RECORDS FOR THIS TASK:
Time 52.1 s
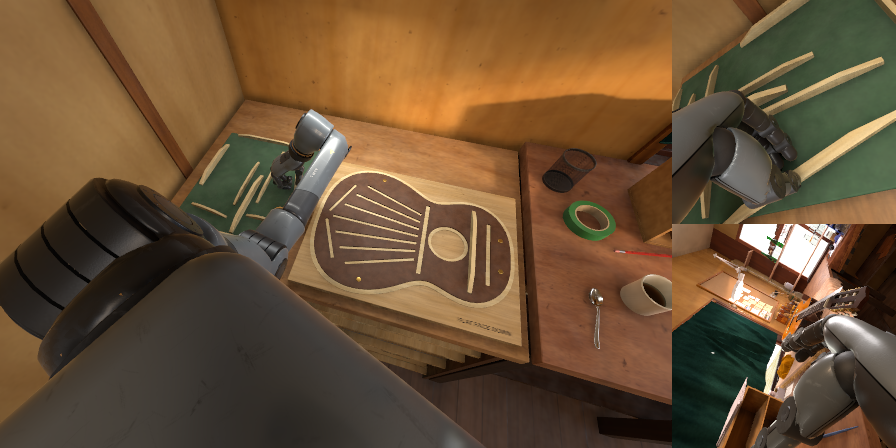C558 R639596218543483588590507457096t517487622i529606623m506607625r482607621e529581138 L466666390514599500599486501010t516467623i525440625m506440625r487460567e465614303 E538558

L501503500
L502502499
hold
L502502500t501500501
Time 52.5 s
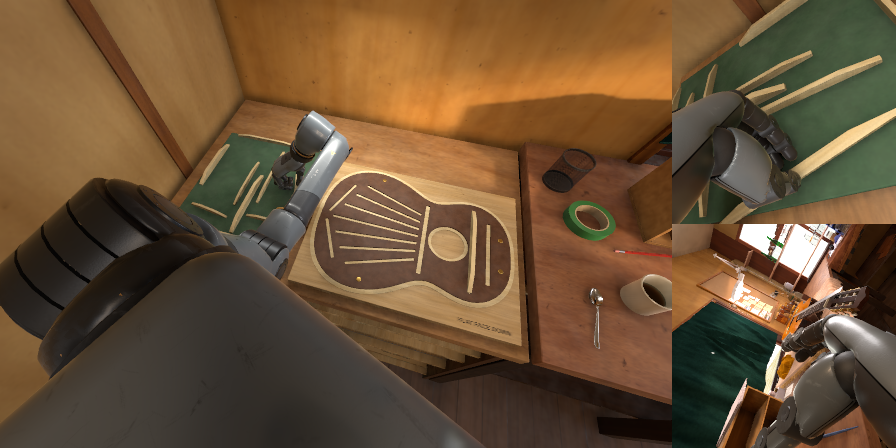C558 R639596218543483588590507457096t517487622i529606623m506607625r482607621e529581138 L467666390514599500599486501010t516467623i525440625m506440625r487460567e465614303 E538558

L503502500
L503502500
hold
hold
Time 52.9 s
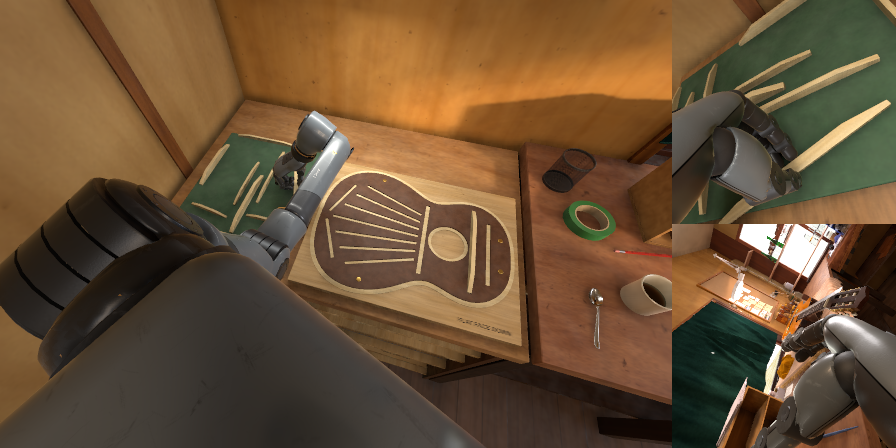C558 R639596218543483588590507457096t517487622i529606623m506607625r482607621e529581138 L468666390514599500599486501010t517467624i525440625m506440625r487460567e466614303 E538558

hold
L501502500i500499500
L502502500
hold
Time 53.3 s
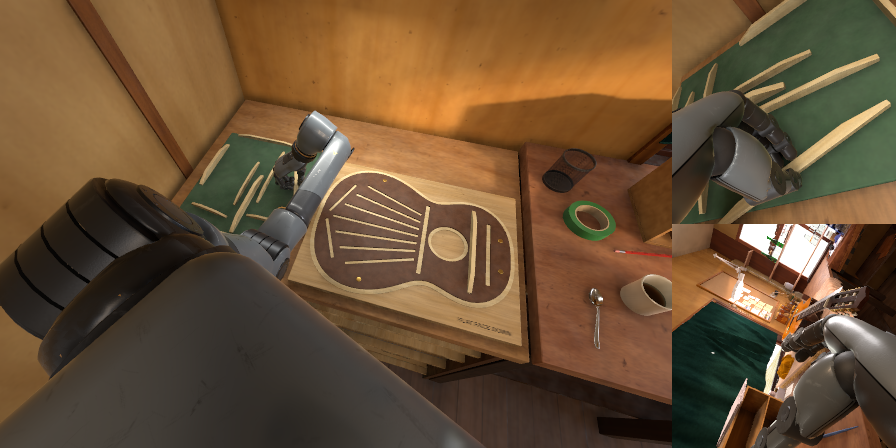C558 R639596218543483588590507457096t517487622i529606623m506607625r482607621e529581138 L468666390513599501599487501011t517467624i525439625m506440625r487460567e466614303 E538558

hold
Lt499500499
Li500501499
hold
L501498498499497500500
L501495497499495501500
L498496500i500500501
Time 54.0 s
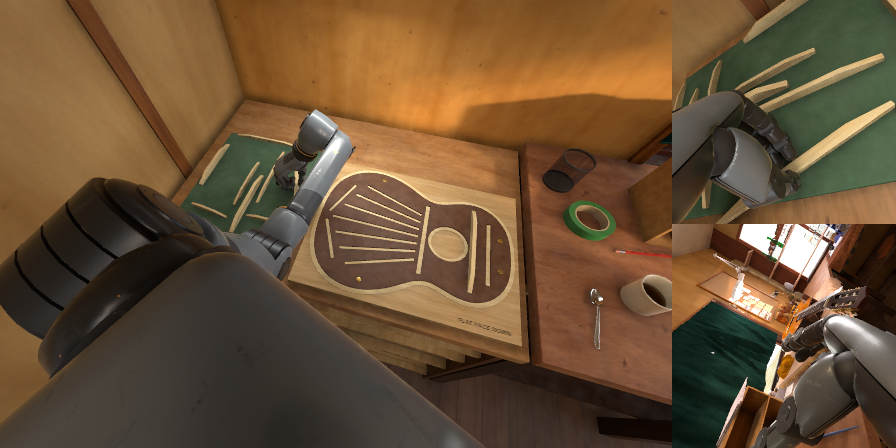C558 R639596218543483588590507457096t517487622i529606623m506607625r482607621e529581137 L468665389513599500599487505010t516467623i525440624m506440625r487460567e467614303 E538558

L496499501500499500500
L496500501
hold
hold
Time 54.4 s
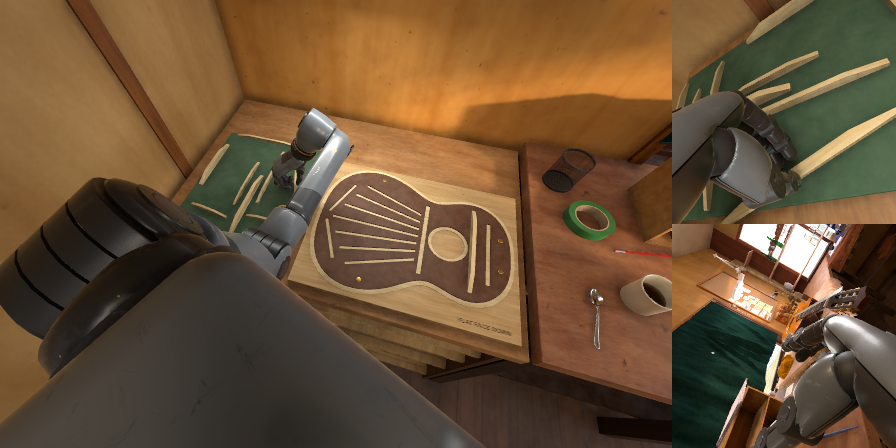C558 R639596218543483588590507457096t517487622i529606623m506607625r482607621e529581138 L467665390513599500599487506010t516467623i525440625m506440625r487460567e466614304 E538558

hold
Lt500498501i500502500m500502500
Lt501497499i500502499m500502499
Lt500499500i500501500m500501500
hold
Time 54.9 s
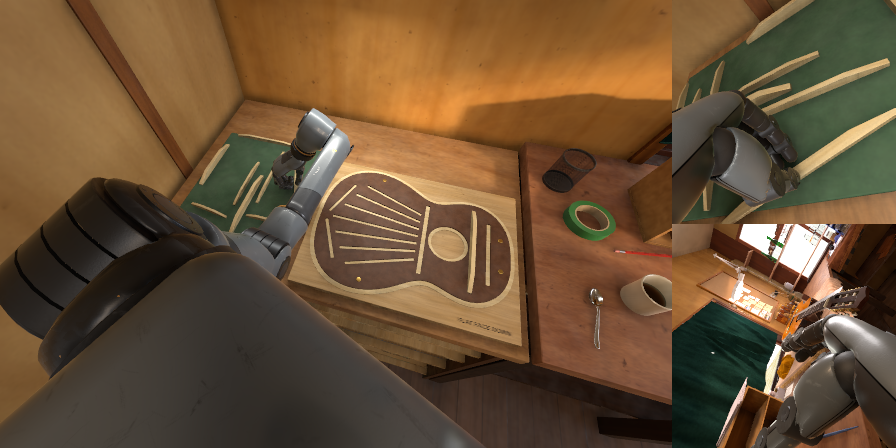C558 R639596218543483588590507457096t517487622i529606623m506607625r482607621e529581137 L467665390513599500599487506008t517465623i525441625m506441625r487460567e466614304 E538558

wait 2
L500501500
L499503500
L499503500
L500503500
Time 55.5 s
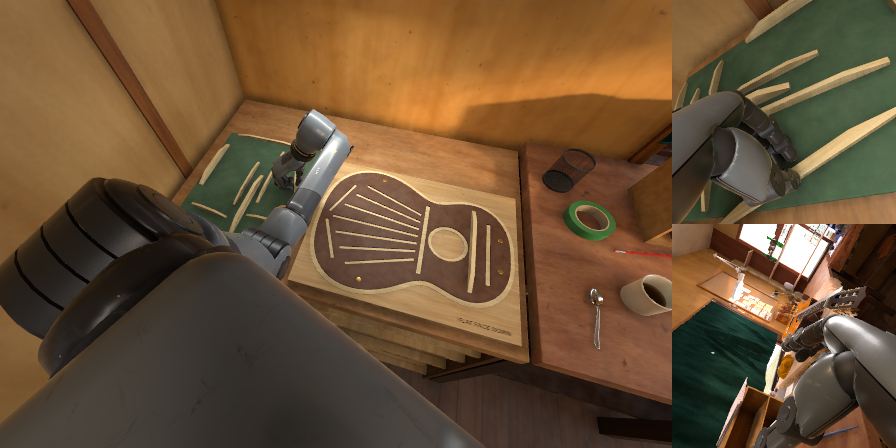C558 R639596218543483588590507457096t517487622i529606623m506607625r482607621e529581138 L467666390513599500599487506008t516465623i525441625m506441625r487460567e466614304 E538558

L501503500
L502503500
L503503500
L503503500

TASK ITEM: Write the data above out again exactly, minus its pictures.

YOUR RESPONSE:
Time 52.1 s
C558 R639596218543483588590507457096t517487622i529606623m506607625r482607621e529581138 L466666390514599500599486501010t516467623i525440625m506440625r487460567e465614303 E538558

L501503500
L502502499
hold
L502502500t501500501
Time 52.5 s
C558 R639596218543483588590507457096t517487622i529606623m506607625r482607621e529581138 L467666390514599500599486501010t516467623i525440625m506440625r487460567e465614303 E538558

L503502500
L503502500
hold
hold
Time 52.9 s
C558 R639596218543483588590507457096t517487622i529606623m506607625r482607621e529581138 L468666390514599500599486501010t517467624i525440625m506440625r487460567e466614303 E538558

hold
L501502500i500499500
L502502500
hold
Time 53.3 s
C558 R639596218543483588590507457096t517487622i529606623m506607625r482607621e529581138 L468666390513599501599487501011t517467624i525439625m506440625r487460567e466614303 E538558

hold
Lt499500499
Li500501499
hold
L501498498499497500500
L501495497499495501500
L498496500i500500501
Time 54.0 s
C558 R639596218543483588590507457096t517487622i529606623m506607625r482607621e529581137 L468665389513599500599487505010t516467623i525440624m506440625r487460567e467614303 E538558

L496499501500499500500
L496500501
hold
hold
Time 54.4 s
C558 R639596218543483588590507457096t517487622i529606623m506607625r482607621e529581138 L467665390513599500599487506010t516467623i525440625m506440625r487460567e466614304 E538558

hold
Lt500498501i500502500m500502500
Lt501497499i500502499m500502499
Lt500499500i500501500m500501500
hold
Time 54.9 s
C558 R639596218543483588590507457096t517487622i529606623m506607625r482607621e529581137 L467665390513599500599487506008t517465623i525441625m506441625r487460567e466614304 E538558

wait 2
L500501500
L499503500
L499503500
L500503500
Time 55.5 s
C558 R639596218543483588590507457096t517487622i529606623m506607625r482607621e529581138 L467666390513599500599487506008t516465623i525441625m506441625r487460567e466614304 E538558

L501503500
L502503500
L503503500
L503503500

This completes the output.